Después de una relación de pareja tortuosa tuve una recaída psicosomática. La piel alrededor del ojo izquierdo se me hinchó como una pelota de hule. Tomé una medicación durante un año para bajar el stress y la depresión. Trabajaba en un consultorio médico y me había hecho muy amigo de un visitador. Ex jugador de basket (como yo), de bronceado perfecto (no como yo) y encantador de serpientes y de señoras, venía una vez por mes y me traía la medicación en grandes dosis que yo tomaba inescrupulosamente. Una vez, me trajo los medicamentos hasta mi casa y me invitó a su camioneta. Puso una canción que había grabado en un CD y me contó la historia que, en mayor o menor medida, se distribuye en este relato.

Por otro lado, hay un verbo que solo escuché en la zona donde nací, o al menos, no lo escuché en otros lugares con ese sentido. El verbo es “edificar”. Se trata de una palabra que suele utilizarse como un eufemismo para denominar a las casas, que, por lo general, un hijo o una hija de una familia de comerciantes o de profesionales del conurbano, se hace en el jardín, o en la parte de arriba de la casa paterna; como un piso adosado, acoplado, injertado, a otra casa. Espacios que se forman y se deforman siempre sobre la misma base, el mismo campo magnético de pertenencia, creando así un apego monstruoso e incomprensible para quienes no pueden soltarlos o alejarse. ¿Por qué alguien decide quedarse a vivir en un lugar determinado? ¿Qué nos ata a una zona, a cuatro paredes, a espacios que quizás parezcan más cárceles que casas? 
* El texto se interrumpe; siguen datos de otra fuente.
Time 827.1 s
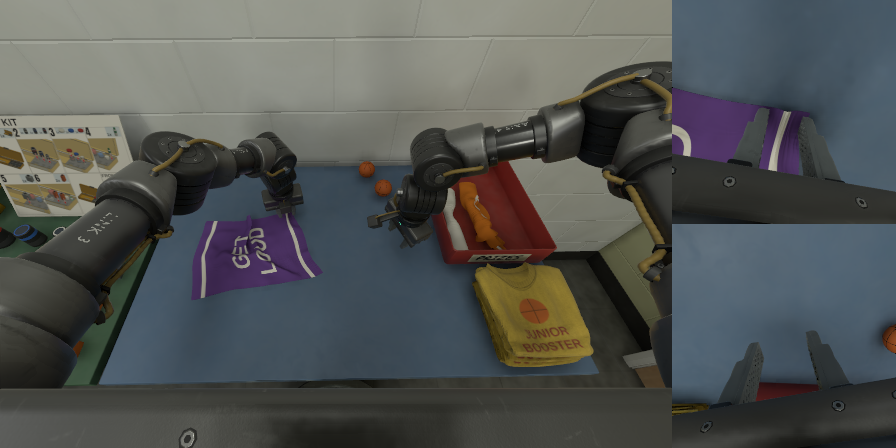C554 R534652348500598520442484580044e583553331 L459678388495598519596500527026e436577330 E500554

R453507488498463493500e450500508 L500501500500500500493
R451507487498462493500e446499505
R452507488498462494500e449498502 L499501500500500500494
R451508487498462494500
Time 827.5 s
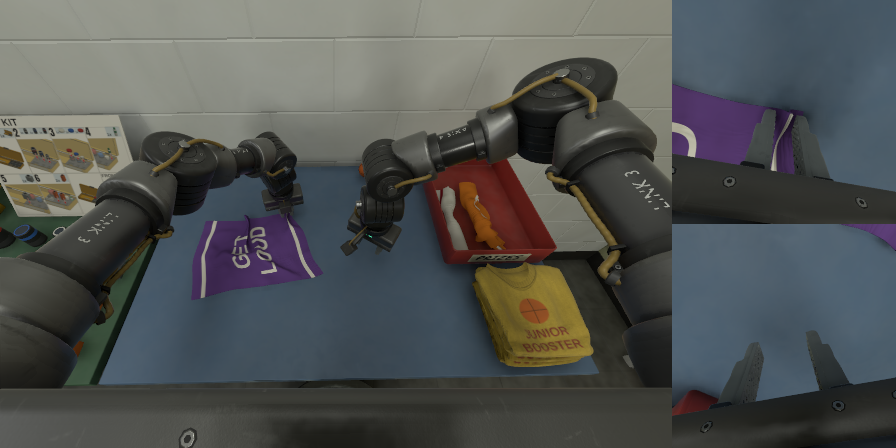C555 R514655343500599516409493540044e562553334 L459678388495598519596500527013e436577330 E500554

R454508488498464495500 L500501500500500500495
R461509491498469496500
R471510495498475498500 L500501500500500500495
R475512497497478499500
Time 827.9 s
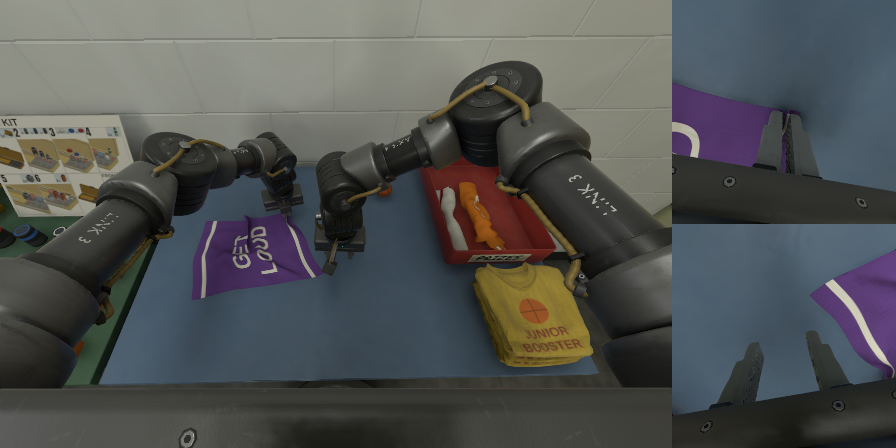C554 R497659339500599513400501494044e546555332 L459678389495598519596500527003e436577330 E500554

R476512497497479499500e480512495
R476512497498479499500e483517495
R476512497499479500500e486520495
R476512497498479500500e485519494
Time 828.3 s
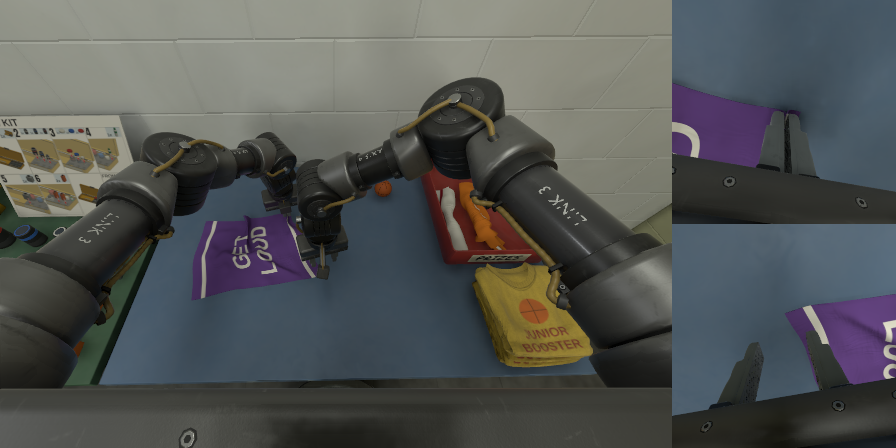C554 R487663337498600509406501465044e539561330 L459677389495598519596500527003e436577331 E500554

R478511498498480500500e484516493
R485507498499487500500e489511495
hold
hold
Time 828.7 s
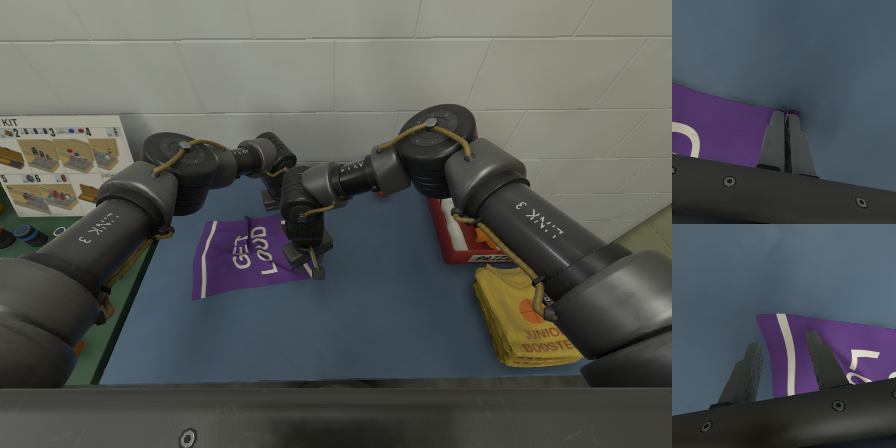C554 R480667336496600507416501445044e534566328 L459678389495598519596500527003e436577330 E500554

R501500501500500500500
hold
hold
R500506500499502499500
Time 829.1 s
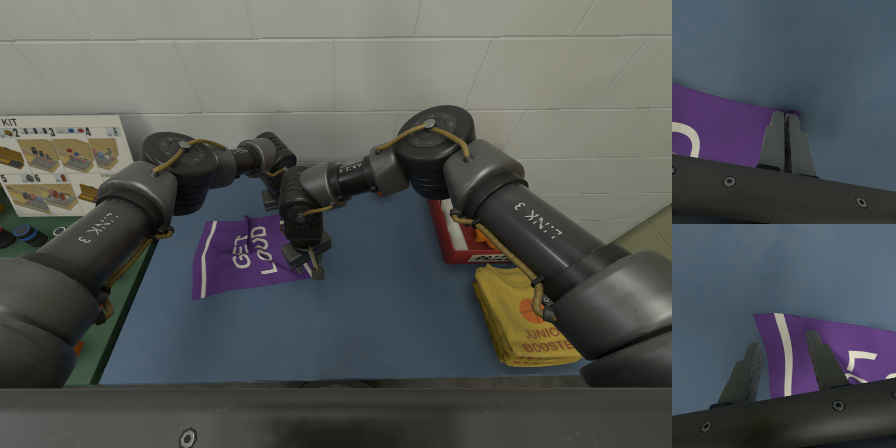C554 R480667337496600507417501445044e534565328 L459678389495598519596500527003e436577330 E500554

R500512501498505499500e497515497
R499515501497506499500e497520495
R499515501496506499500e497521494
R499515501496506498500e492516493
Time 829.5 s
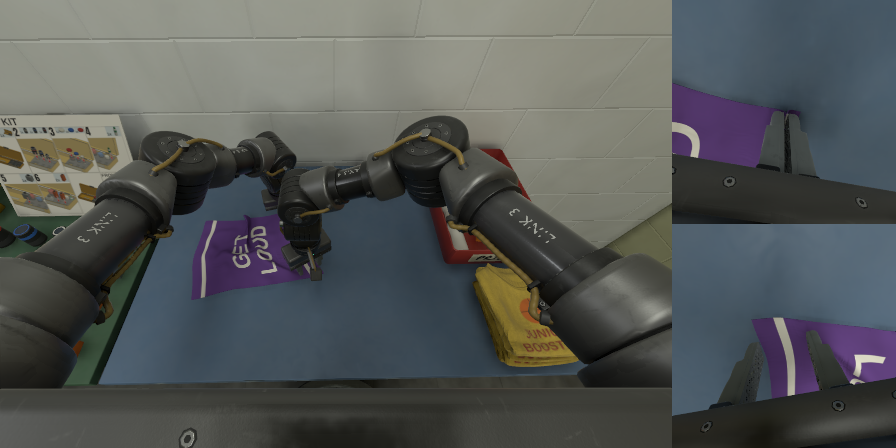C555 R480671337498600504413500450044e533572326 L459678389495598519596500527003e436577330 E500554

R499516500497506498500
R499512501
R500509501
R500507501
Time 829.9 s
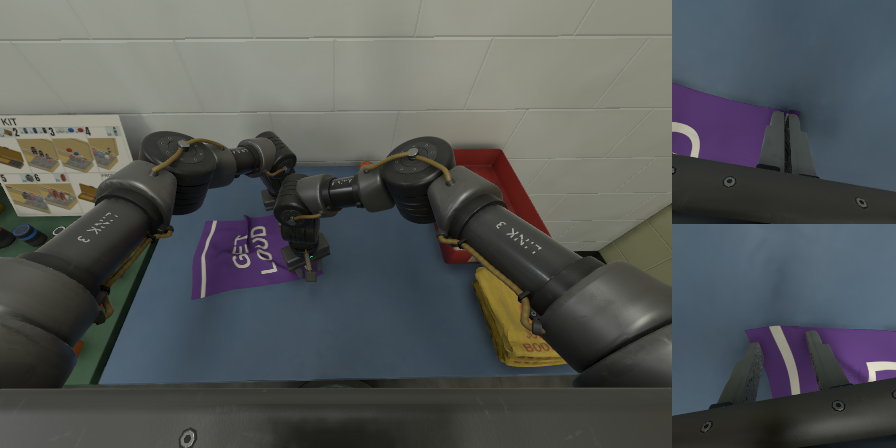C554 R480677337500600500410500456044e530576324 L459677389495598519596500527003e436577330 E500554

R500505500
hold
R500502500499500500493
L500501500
Muchas otras cosas del cuento son reales; la infección craneana y la primera frase. Otras son inventadas, como el doctor del caso. Hay un aire a Poe en el ambiente, por qué negarlo.

Otra cosa: me acuerdo, ahora mientras escribo este apartado, que cuando terminó de sonar la canción en aquella lujosa camioneta, el visitador se quedó mirando el atardecer que daba a la calle de tierra inhóspita de mi casa en el conurbano. Las manos aferradas al volante, y yo, con mi ojo en compota, rojo y violáceo, permanecía sentado su lado, aferrado a mi bolsa de medicamentos. Sin saber nada sobre la naturaleza de mi lesión ni de mi ruptura amorosa, me dijo: “no te enamores nunca”. Quizás, con todos estos elementos, me salió, ahora que lo pienso, un cuento realista; la contracara del relato que sigue.